Reading Marsh's book, I was arrested by a photo labelled "Karl and Paula's new home at Marienburger Allee 43 in Berlin-Charlottensburg."


Proud homeowners today would not depict their brand new house as a blast from the past. 

At first, I was merely stopped by the image's romantic, hazy tone (is it perhaps a painting?), which places the house in woodsy, overgrown setting with no other structures in sight. The house seems set in the remote countryside, not in a neighborhood of other new houses near the middle of Berlin. It also looks old and quaintly picturesque, while the overcast sky adds an eerie cast.

The house, which I visited in 2012, sits at the end of a quiet street, with woods and an apartment complex to one side. When first built, only woods stood to the home's left as you face it. And perhaps the house next door, out of view on the right, home of Bonhoeffer's sister Ursula and her husband and children, had not yet gone up.



The house in the romantic image doesn't conform to the facade you can see in the modern photo above: flat and with three dormered attic windows across the orange tiled roof. Further, the house today looks newer 80 years after it was built than in the romantic image made of it when brand new. The lamppost, sidewalk and curb help locate the modern house in a neighborhood.

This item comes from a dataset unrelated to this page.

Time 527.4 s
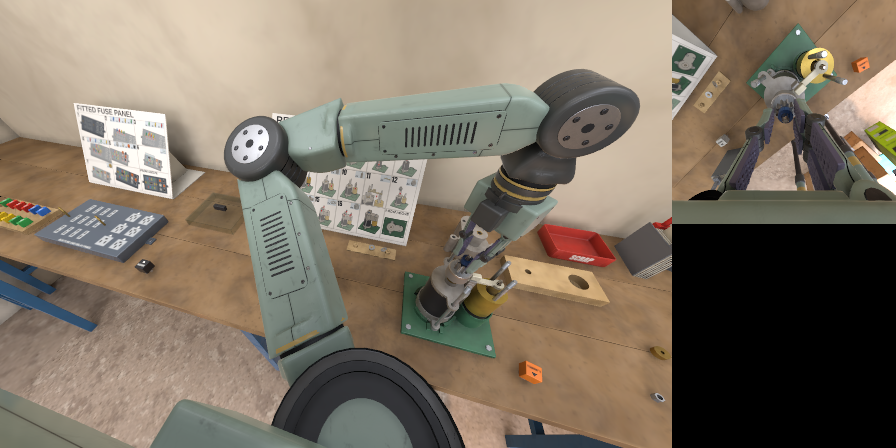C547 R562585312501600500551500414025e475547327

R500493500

Perusing my own photos, I realized the romantic photo must show the back of the house. Through the overgrowth, one can see the glassed in breakfast porch jutting out and the still existing balcony above the ground floor level. The double window in the attic on the side of the house would look into Bonhoeffer's bedroom and into the back yard of his sister's house, the place where Bethge would look down at Bonhoeffer's niece, Renate, who he would eventually marry.

This is how the back facade looks now, You can see the second-story balcony depicted in the early photo.

The Bonhoeffers posed in March, 1943 against the back facade, the same facade as in the photo right above. 


The sunporch today, furnished differently than in Bonhoeffer's day.
You can see it through the overgrowth in the romantic photo. 
I wish I knew more about the romanticized image. According to the photo credits, it comes from "Art Resource, NY." I found it on the web in this collection, but little information about it. When was it taken? By whom? Was it touched up, enhanced?

Today the house's flat back yard is closely cut and neatly kept, with no wild overgrowths. The home has an austere look--angular surfaces, everything well trimmed. But what did the Bonhoeffers perceive when they moved in at the end of 1935? Much as they were critics of the Nazi regime--though privileged to be able to live in such a neighborhood--did they see--or want to see a romantic hundred-year old volkish cottage in the woods, where we (or I) see a home built on balanced, Classical lines?

By the time World War II was in full swing, the back yard we encounter today as a flat sheath of grass had been planted into a garden that included raspberries--perhaps some of the brambly bushes in the early photo are raspberries?--peas, a myriad of vegetables and even an experiment with tobacco.

The backyard today. If only it had been included in the
1943 photo, we'd see it planted into the garden that helped
to feed Bonhoeffer and his brother-in-law in prison. 

The photo in the Marsh book reminds us that what we see today is not what the Bonhoeffers' saw then; how we view the world is not necessarily the lens they used. How people, including Bonhoeffer perceived the world--what they literally saw around them and how it influenced them --continues to fascinate me.